Metaphase plates of Figitidae. ac Ganaspis xanthopoda, male; d, e Leptopilina boulardi, female; f L. boulardi, male; gi L. heterotoma, male; jl L. victoriae, female. a, d, g, j PI/DAPI staining; b, e, h, k CMA3/DAPI staining; c, f, i, l FISH with 45S rDNA probe (red hybridization signals), counterstaining with DAPI. Arrows indicate DAPI-negative, PI- and CMA3-positive NORs as well as hybridization signals on chromosomes. Scale bar 10 μm

Although PI stains all chromosomal DNA regardless of its base content, it seems possible that at least some brighter segments point to chromosomal regions with higher spiralization (e.g. pericentromeric and telomeric heterochromatin). This is also true for DAPI except for a single gap, or negative band, per haploid karyotype of each studied species. However, this gap is selectively stained with CMA3 which generally reveals GC-rich chromosomal segments. Moreover, all these CMA3-positive bands also co-localized with strong hybridization signals visualized by FISH with 45S rDNA probe, and their nature as NORs was therefore confirmed. The pattern of one NOR per haploid genome, observed in all four species studied here, is consistent with our previous observations on the only other studied member of the superfamily Cynipoidea, Diplolepis rosae (Linnaeus, 1758) (Cynipidae) as well as on some other relatively advanced groups of parasitic wasps (Gokhman et al. 2014).
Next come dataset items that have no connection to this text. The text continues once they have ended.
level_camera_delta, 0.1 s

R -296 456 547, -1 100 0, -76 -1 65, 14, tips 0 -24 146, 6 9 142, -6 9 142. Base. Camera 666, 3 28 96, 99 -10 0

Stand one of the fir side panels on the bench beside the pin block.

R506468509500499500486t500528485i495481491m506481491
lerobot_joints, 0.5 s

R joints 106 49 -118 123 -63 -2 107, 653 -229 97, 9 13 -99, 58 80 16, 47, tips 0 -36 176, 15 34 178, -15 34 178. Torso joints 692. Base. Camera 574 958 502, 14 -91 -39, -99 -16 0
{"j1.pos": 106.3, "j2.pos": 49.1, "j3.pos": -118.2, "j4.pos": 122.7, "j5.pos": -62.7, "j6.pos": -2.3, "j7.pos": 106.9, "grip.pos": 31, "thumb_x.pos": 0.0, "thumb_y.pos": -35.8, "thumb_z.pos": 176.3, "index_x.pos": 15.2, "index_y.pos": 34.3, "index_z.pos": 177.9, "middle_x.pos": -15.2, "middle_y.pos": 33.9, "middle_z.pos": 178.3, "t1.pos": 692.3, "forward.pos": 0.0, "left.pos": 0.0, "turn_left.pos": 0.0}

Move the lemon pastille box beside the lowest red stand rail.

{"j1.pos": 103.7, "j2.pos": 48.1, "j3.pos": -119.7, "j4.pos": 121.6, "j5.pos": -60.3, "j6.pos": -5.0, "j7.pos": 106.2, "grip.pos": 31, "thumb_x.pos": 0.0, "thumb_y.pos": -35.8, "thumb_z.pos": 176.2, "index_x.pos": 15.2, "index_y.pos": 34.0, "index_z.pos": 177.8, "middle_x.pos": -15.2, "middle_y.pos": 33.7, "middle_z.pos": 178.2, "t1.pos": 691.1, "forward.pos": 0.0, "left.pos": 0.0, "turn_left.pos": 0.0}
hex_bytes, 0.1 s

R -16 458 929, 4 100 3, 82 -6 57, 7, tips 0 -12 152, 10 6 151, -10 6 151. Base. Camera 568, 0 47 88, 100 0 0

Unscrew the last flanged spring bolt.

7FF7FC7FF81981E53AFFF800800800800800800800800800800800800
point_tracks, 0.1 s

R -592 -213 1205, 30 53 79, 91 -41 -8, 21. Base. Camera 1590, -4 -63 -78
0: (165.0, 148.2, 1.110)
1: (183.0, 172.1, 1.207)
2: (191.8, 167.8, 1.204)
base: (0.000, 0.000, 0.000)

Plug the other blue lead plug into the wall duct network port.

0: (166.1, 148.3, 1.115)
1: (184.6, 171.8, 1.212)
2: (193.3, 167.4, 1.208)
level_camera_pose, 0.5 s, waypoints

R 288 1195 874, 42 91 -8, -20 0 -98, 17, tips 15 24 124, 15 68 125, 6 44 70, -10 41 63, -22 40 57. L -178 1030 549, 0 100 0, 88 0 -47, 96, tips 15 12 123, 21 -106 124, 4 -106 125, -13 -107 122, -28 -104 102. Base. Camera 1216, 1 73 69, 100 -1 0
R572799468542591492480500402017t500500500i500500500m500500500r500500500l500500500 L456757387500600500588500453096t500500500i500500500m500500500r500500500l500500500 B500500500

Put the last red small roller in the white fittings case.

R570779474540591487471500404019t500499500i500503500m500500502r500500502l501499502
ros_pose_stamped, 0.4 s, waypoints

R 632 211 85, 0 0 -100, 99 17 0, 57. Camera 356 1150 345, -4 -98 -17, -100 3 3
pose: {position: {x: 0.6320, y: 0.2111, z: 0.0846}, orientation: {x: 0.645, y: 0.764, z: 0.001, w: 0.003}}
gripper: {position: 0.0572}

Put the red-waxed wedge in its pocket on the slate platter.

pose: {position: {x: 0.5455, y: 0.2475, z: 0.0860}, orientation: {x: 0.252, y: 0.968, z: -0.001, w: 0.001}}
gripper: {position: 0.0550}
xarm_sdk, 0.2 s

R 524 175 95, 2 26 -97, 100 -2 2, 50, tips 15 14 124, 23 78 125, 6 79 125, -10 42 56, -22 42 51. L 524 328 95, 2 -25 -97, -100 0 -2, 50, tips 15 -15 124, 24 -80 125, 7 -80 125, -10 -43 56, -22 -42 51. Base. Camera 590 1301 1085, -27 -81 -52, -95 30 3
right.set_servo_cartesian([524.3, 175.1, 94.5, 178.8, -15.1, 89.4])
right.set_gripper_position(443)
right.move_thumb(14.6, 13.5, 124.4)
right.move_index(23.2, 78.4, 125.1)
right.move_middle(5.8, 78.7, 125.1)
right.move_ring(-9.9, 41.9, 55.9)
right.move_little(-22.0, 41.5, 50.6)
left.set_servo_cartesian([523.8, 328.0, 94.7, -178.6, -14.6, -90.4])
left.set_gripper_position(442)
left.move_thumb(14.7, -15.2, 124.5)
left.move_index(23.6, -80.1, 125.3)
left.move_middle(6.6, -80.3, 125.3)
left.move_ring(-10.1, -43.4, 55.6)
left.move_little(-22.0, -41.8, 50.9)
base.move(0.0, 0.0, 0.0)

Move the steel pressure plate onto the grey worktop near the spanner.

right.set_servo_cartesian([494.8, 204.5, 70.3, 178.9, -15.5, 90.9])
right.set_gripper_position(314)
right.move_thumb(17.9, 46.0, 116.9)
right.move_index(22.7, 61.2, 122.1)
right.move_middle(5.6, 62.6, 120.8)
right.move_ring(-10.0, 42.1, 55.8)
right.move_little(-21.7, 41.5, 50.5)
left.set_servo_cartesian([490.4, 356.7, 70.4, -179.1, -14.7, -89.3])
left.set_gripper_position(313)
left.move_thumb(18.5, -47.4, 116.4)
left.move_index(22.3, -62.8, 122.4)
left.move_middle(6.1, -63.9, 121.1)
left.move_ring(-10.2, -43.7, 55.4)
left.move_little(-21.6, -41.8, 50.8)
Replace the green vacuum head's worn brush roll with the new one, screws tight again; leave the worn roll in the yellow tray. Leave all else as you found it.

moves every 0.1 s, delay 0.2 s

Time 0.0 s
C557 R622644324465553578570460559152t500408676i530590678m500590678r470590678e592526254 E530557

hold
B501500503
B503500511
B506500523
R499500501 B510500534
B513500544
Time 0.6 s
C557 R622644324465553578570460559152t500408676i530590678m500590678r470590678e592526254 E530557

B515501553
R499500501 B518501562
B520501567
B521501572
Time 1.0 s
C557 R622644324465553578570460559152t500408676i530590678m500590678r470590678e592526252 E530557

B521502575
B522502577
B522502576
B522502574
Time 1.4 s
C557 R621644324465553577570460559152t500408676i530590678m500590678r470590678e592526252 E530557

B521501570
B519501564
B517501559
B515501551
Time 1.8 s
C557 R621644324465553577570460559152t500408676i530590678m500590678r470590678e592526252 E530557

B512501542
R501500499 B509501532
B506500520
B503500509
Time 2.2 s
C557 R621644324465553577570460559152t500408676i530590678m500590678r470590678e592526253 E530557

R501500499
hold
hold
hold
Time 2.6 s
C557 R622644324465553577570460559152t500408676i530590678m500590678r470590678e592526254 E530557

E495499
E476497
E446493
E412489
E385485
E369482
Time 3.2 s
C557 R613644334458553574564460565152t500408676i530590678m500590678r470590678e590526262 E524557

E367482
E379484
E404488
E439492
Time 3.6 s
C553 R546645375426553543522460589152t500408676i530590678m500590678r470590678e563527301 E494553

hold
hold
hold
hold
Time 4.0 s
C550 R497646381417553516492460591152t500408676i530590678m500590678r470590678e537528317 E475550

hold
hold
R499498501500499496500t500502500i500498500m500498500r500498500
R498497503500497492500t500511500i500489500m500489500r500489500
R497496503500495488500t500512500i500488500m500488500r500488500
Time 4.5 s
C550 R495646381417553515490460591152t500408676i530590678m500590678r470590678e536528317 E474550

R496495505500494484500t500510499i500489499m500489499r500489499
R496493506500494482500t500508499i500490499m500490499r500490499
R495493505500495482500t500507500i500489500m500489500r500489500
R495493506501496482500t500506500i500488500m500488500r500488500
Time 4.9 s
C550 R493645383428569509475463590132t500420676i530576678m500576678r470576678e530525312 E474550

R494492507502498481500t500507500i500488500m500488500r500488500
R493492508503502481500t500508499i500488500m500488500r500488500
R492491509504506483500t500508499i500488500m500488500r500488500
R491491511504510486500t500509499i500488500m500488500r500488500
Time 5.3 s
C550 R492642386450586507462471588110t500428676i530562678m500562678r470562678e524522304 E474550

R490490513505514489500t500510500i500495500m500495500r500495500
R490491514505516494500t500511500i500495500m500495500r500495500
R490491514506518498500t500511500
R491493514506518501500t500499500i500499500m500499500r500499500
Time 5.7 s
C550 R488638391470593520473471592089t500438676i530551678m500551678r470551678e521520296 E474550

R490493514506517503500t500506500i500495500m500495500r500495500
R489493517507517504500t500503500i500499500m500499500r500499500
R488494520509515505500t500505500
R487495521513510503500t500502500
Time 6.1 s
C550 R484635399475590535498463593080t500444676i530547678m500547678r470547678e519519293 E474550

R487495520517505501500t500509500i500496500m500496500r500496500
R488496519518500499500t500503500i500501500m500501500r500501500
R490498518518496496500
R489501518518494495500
Of the three Leptopilina species studied here, phylogenetic analysis places L. heterotoma and L. victoriae in the heterotoma species group which excludes L. boulardi, which in turn belongs to the boulardi species group (Allemand et al. 2002). It is therefore not surprising that the karyotypes of L. heterotoma and L. victoriae are indistinguishable as analyzed by these fluorochromes and their NORs map to virtually identical positions on the chromosomes in the context of chromosomal banding patterns. L. boulardi shares the same chromosome number, n = 9, with G. xanthopoda, although they have very different karyotypes structures (see also Gokhman et al. 2011) as well as NOR locations. These features support the independent origins of the same chromosome number, n = 9, in L. boulardi and G. xanthopoda, an idea that is consistent with the main pathway proposed for karyotype evolution in parasitoid Hymenoptera (Gokhman 2009). Such trends in the reduction of chromosome numbers via chromosomal fusions occurring independently across different genera can explain the appearance of large bi-armed chromosomes, reported here for both G. xanthopoda and L. boulardi karyotypes.